Dupre’s votes did not affect the outcome of her race. The situation would have been different if the leading candidate secured a vote total closer to the 30% threshold.
The case “highlights a potential ambiguity” in state law: “whether the General Assembly intended the term [aspirant] to encompass all individuals whose names appear on the ballot, or only those candidates who are legally qualified to seek the nomination. Clarification of that statutory term would assist election officials in applying the substantial-plurality formula in a consistent and administrable manner,” DeLancy argued.

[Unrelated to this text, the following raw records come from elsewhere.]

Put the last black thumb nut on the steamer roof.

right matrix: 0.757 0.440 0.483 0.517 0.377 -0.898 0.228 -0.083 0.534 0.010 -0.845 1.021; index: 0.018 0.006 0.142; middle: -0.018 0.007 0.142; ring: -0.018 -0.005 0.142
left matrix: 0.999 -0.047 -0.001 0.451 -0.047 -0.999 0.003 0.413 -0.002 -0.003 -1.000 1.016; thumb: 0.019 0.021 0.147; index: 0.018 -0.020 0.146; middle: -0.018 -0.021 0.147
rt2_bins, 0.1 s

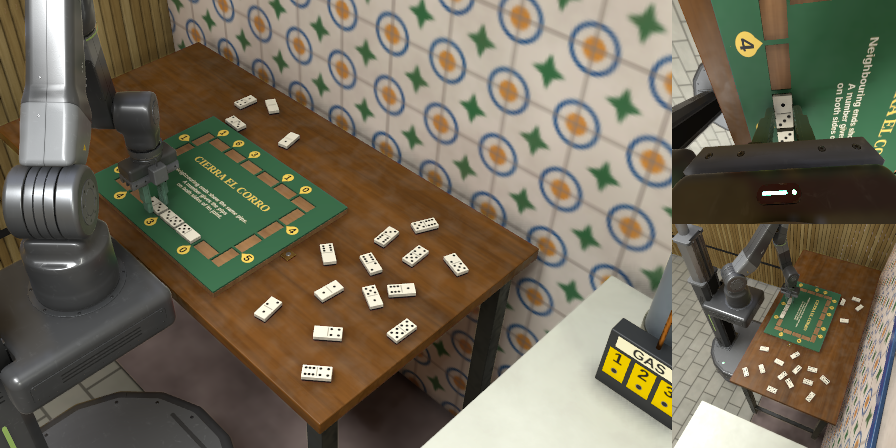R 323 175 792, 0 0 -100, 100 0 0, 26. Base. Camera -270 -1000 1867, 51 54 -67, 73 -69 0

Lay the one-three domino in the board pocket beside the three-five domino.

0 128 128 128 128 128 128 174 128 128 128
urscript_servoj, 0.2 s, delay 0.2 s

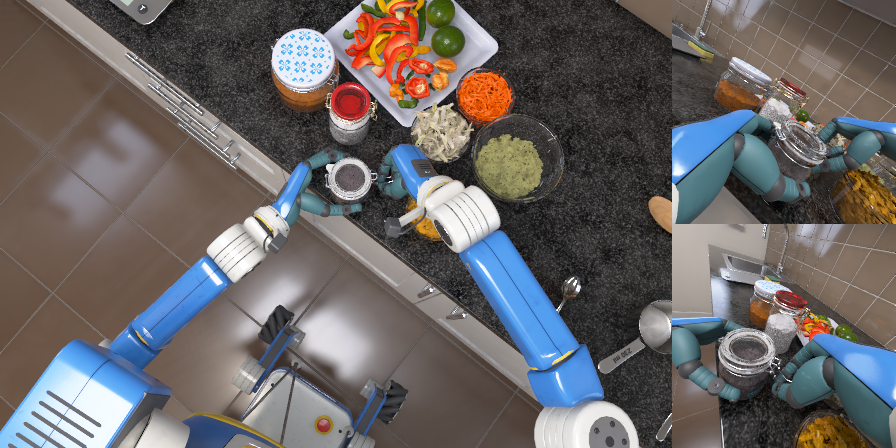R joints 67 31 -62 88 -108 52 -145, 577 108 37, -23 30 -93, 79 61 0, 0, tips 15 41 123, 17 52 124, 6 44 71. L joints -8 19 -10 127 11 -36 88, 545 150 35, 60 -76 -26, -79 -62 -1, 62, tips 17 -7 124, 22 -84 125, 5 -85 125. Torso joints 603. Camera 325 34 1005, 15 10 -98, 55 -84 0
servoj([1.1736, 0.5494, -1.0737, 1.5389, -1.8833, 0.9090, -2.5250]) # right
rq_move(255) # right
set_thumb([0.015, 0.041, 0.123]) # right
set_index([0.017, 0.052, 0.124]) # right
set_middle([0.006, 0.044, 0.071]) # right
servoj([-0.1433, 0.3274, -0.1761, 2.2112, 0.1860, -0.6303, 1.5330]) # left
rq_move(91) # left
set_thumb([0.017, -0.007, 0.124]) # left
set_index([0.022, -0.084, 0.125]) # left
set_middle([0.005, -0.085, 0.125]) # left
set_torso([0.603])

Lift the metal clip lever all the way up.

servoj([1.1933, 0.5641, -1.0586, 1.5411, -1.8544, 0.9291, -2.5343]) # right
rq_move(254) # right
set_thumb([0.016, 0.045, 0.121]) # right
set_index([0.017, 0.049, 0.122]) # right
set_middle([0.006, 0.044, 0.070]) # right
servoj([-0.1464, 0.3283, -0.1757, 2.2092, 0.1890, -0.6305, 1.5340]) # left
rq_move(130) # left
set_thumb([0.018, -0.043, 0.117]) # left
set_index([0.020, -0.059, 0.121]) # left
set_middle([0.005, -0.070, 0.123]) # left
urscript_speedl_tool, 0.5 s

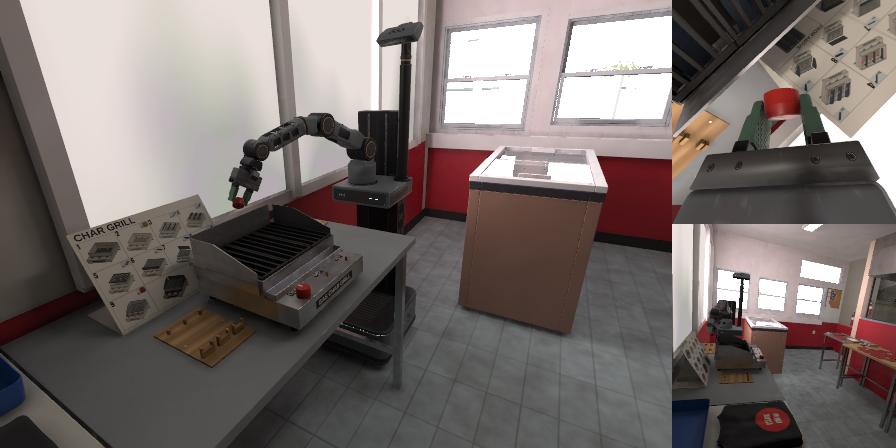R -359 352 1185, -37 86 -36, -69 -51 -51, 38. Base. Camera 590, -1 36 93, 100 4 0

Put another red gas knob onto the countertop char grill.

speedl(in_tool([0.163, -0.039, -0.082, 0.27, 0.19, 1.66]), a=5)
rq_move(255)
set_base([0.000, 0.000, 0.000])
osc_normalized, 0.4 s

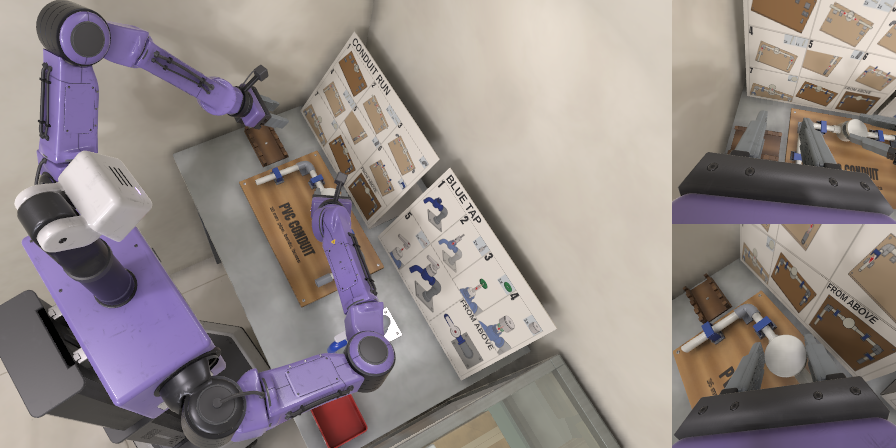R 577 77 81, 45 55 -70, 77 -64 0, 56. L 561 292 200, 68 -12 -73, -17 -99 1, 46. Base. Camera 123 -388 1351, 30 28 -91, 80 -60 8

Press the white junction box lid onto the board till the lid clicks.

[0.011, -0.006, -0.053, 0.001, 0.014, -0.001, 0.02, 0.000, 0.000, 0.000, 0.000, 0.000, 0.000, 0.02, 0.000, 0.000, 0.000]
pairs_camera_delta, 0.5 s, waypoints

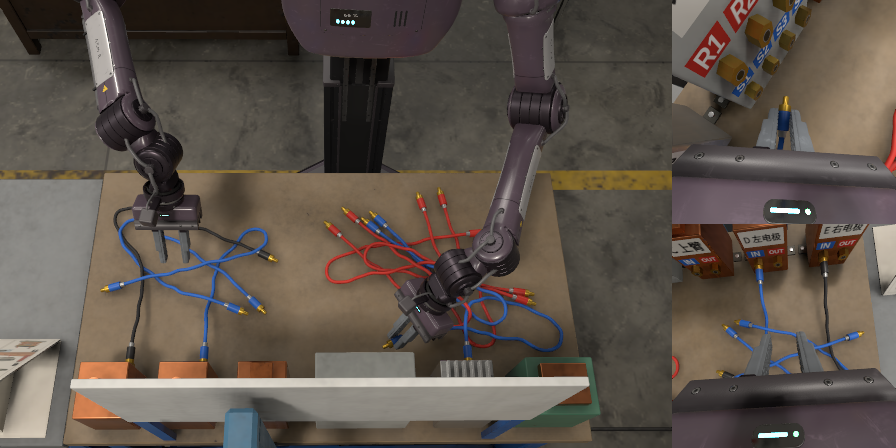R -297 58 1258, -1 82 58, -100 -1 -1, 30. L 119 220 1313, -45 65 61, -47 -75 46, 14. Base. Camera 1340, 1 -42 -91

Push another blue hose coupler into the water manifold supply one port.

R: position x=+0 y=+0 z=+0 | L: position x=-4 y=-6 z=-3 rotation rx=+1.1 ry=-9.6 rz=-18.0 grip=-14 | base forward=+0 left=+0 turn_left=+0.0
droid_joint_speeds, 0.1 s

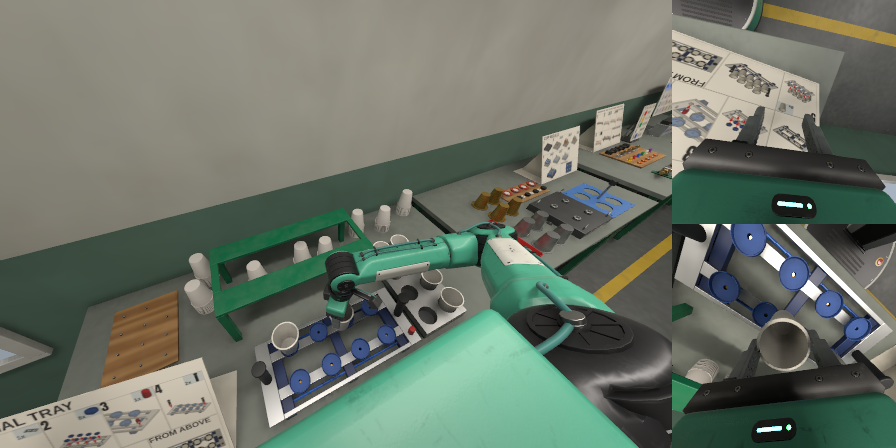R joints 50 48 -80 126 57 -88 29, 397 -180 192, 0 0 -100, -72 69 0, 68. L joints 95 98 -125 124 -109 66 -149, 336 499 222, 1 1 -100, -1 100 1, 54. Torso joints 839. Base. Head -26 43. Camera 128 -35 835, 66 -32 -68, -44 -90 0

The issue in Dupre’s case “is not limited to the unusual facts of this case,” DeLancy added. “Similar timing conflicts are likely to arise in future election cycles because the statutory timelines — governing candidate challenges, ballot preparation, and absentee voting — necessarily overlap. As a result, ballots may already be printed and distributed — because absentee voting must begin weeks before election day under N.C.G.S. § 163-227.10 — before eligibility disputes are fully resolved.”